J.P. Morgan Securities plc, which conducts its UK investment banking business as J.P. Morgan Cazenove (“J.P. Morgan Cazenove”), is authorised in the United Kingdom by the PRA and regulated in the United Kingdom by the PRA and the FCA. J.P. Morgan Cazenove is acting as financial adviser exclusively for Arrow Global and no one else in connection with the matters set out in this announcement and will not regard any other person as its client in relation to the matters in this announcement and will not be responsible to anyone other than Arrow Global for providing the protections afforded to clients of J.P. Morgan Cazenove, or for providing advice in relation to any matter referred to herein.
Disclosure requirements of the Code
Under Rule 8.3(a) of the Code, any person who is interested in 1% or more of any class of relevant securities of an offeree company or of any securities exchange offeror (being any offeror other than an offeror in respect of which it has been announced that its offer is, or is likely to be, solely in cash) must make an Opening Position Disclosure following the commencement of the offer period and, if later, following the announcement in which any securities exchange offeror is first identified. An Opening Position Disclosure must contain details of the person’s interests and short positions in, and rights to subscribe for, any relevant securities of each of (i) the offeree company and (ii) any securities exchange offeror(s). An Opening Position Disclosure by a person to whom Rule 8.3(a) applies must be made by no later than 3.30 pm (London time) on the 10th business day following the commencement of the offer period and, if appropriate, by no later than 3.30 pm (London time) on the 10th business day following the announcement in which any securities exchange offeror is first identified. Relevant persons who deal in the relevant securities of the offeree company or of a securities exchange offeror prior to the deadline for making an Opening Position Disclosure must instead make a Dealing Disclosure.

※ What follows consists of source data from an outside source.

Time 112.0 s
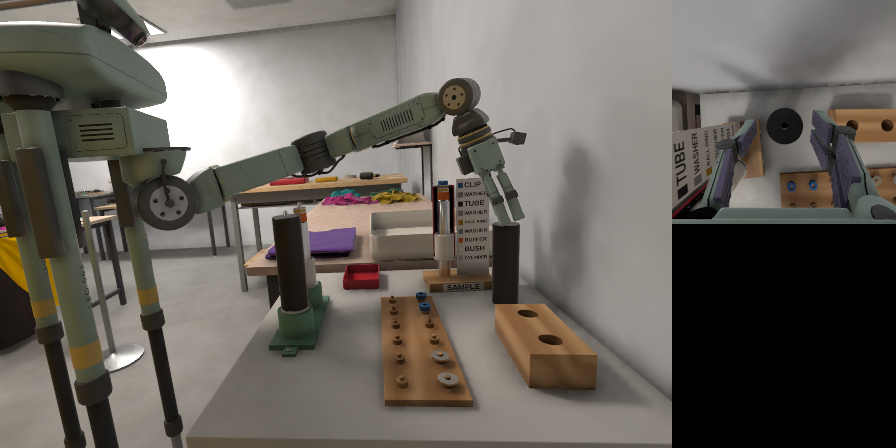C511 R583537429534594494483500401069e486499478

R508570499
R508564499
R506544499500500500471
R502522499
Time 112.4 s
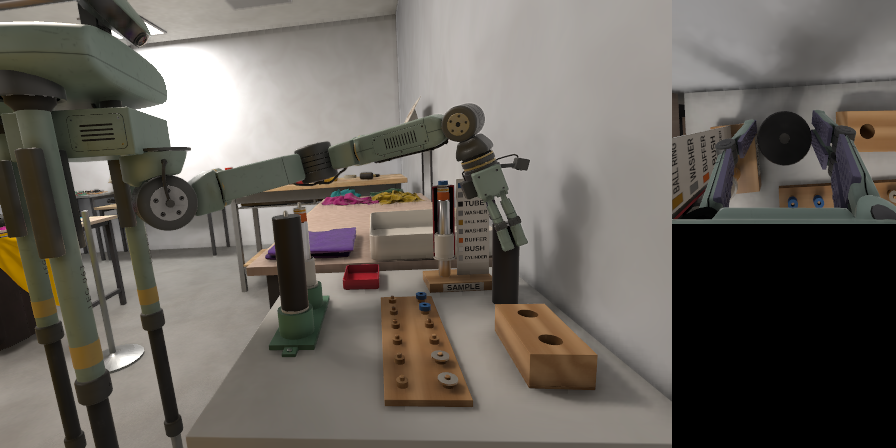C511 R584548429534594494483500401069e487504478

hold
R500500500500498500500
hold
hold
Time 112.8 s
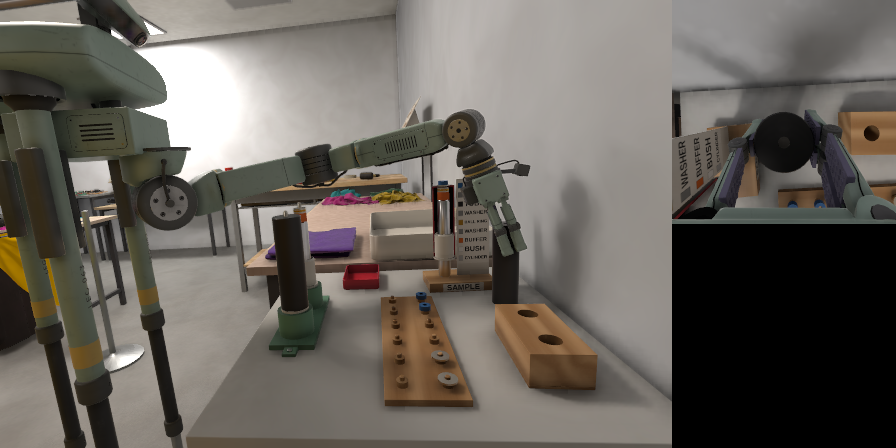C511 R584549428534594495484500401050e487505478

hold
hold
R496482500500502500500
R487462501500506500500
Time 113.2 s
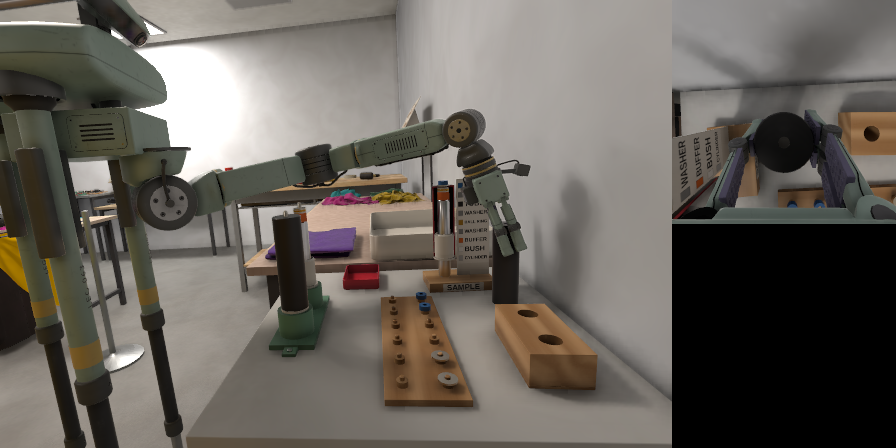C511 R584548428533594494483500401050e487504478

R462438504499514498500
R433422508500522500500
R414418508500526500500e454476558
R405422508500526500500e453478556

Under Rule 8.3(b) of the Code, any person who is, or becomes, interested in 1% or more of any class of relevant securities of the offeree company or of any securities exchange offeror must make a Dealing Disclosure if the person deals in any relevant securities of the offeree company or of any securities exchange offeror. A Dealing Disclosure must contain details of the dealing concerned and of the person’s interests and short positions in, and rights to subscribe for, any relevant securities of each of (i) the offeree company and (ii) any securities exchange offeror, save to the extent that these details have previously been disclosed under Rule 8. A Dealing Disclosure by a person to whom Rule 8.3(b) applies must be made by no later than 3.30 pm (London time) on the business day following the date of the relevant dealing.

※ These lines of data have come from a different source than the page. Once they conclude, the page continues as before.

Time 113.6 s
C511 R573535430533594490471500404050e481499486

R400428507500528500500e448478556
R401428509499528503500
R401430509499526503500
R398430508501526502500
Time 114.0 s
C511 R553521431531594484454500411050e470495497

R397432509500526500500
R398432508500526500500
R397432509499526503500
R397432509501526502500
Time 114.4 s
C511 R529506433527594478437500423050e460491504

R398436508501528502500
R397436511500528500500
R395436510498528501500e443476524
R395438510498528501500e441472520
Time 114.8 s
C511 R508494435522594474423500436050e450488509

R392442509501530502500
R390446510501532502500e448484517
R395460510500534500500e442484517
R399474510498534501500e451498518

If two or more persons act together pursuant to an agreement or understanding, whether formal or informal, to acquire or control an interest in relevant securities of an offeree company or a securities exchange offeror, they will be deemed to be a single person for the purpose of Rule 8.3.
Opening Position Disclosures must also be made by the offeree company and by any offeror and Dealing Disclosures must also be made by the offeree company, by any offeror and by any persons acting in concert with any of them (see Rules 8.1, 8.2 and 8.4).

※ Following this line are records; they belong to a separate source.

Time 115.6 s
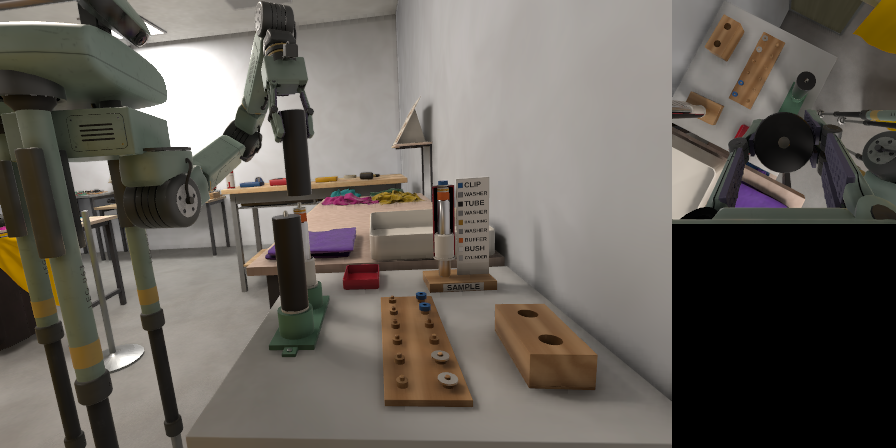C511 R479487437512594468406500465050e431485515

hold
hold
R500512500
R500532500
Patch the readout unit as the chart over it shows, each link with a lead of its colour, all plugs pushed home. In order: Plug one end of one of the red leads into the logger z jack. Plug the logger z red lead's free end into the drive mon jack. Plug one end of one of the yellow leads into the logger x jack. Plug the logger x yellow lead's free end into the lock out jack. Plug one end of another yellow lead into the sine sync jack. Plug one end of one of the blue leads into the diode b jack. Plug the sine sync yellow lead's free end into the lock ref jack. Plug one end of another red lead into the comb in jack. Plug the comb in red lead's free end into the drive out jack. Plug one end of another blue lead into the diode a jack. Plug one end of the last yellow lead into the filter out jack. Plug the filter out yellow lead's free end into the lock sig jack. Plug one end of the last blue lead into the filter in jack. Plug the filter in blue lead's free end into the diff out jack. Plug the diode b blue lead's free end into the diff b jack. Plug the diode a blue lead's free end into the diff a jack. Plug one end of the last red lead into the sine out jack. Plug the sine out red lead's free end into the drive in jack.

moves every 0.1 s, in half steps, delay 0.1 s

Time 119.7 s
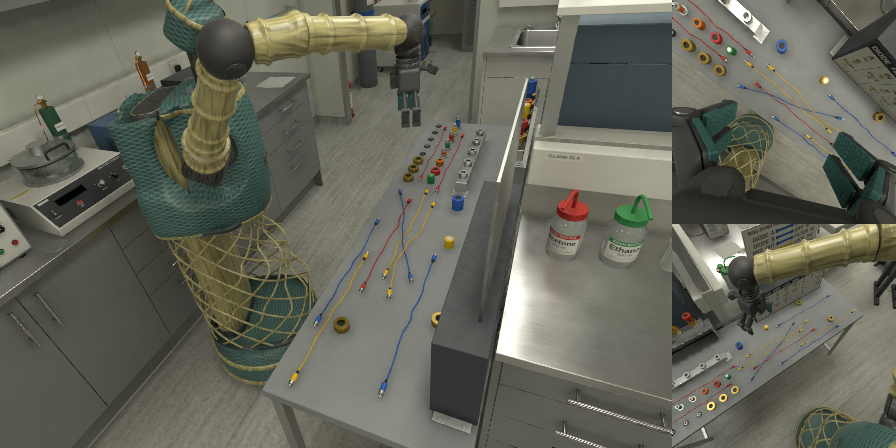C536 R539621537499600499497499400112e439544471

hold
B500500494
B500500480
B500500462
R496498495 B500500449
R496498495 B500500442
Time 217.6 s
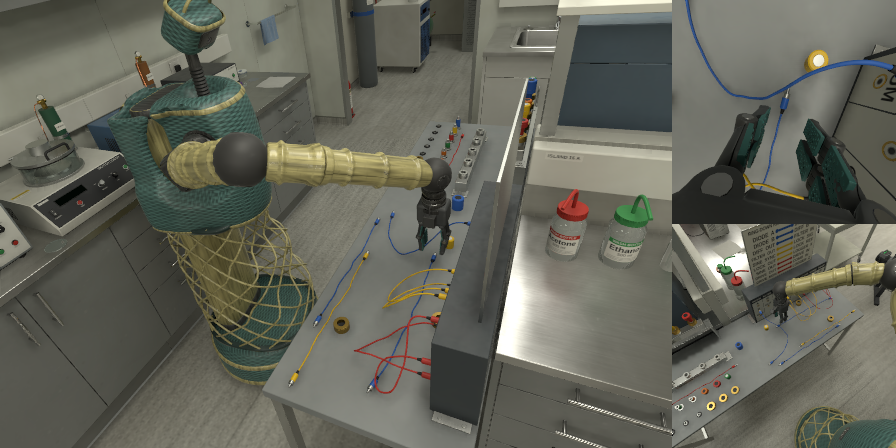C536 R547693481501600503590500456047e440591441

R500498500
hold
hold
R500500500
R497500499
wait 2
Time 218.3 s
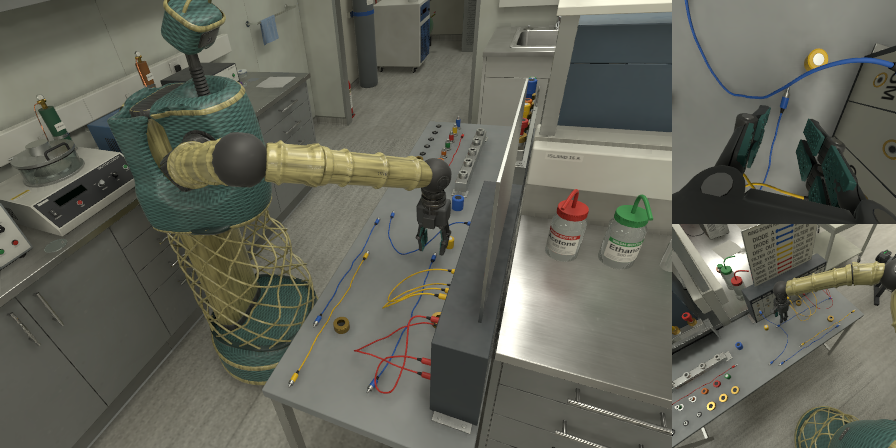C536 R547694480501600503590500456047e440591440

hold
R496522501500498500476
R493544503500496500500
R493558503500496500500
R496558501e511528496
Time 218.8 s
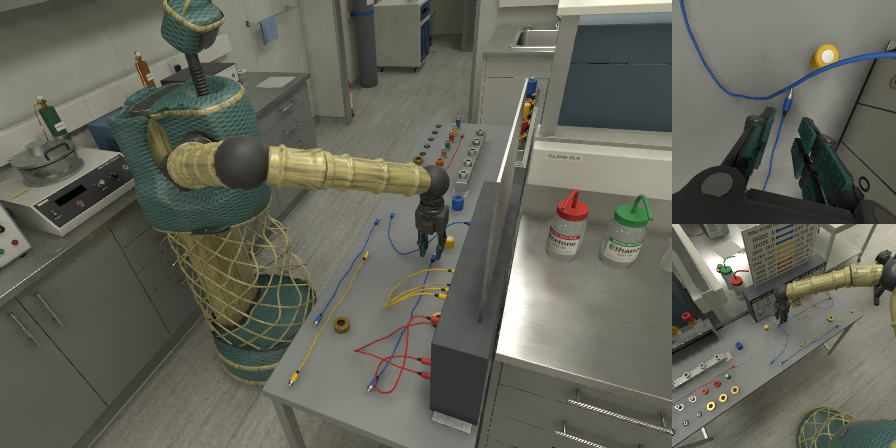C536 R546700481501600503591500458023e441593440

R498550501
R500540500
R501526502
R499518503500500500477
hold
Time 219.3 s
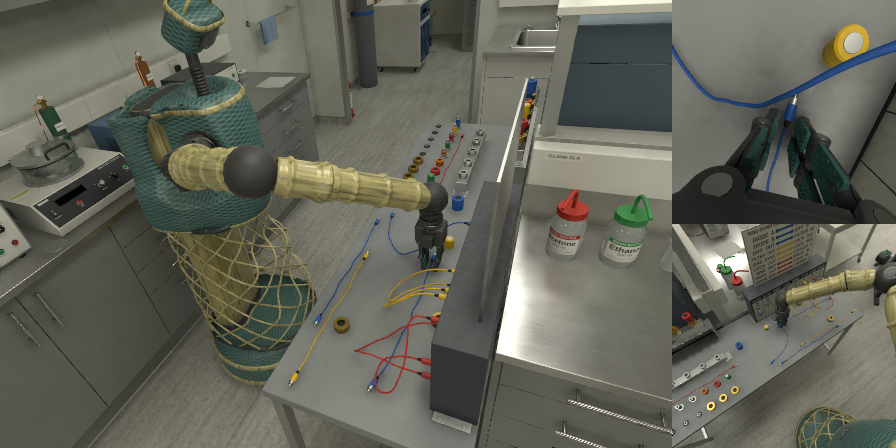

Details of the offeree and offeror companies in respect of whose relevant securities Opening Position Disclosures and Dealing Disclosures must be made can be found in the Disclosure Table on the Takeover Panel’s website at www.thetakeoverpanel.org.uk, including details of the number of relevant securities in issue, when the offer period commenced and when any offeror was first identified. If you are in any doubt as to whether you are required to make an Opening Position Disclosure or a Dealing Disclosure you should contact the Panel’s Market Surveillance Unit on +44 (0)20 7638 0129.
Publication on a website
In accordance with Rule 26.1 of the Code, a copy of this announcement will be made available on the Company’s website (www.arrowglobal.net/en/investors/Possible_offer_for_the_Company) no later than 12 noon (London time) on the next business day. The content of the website referred to in this announcement is not incorporated into and does not form part of this announcement.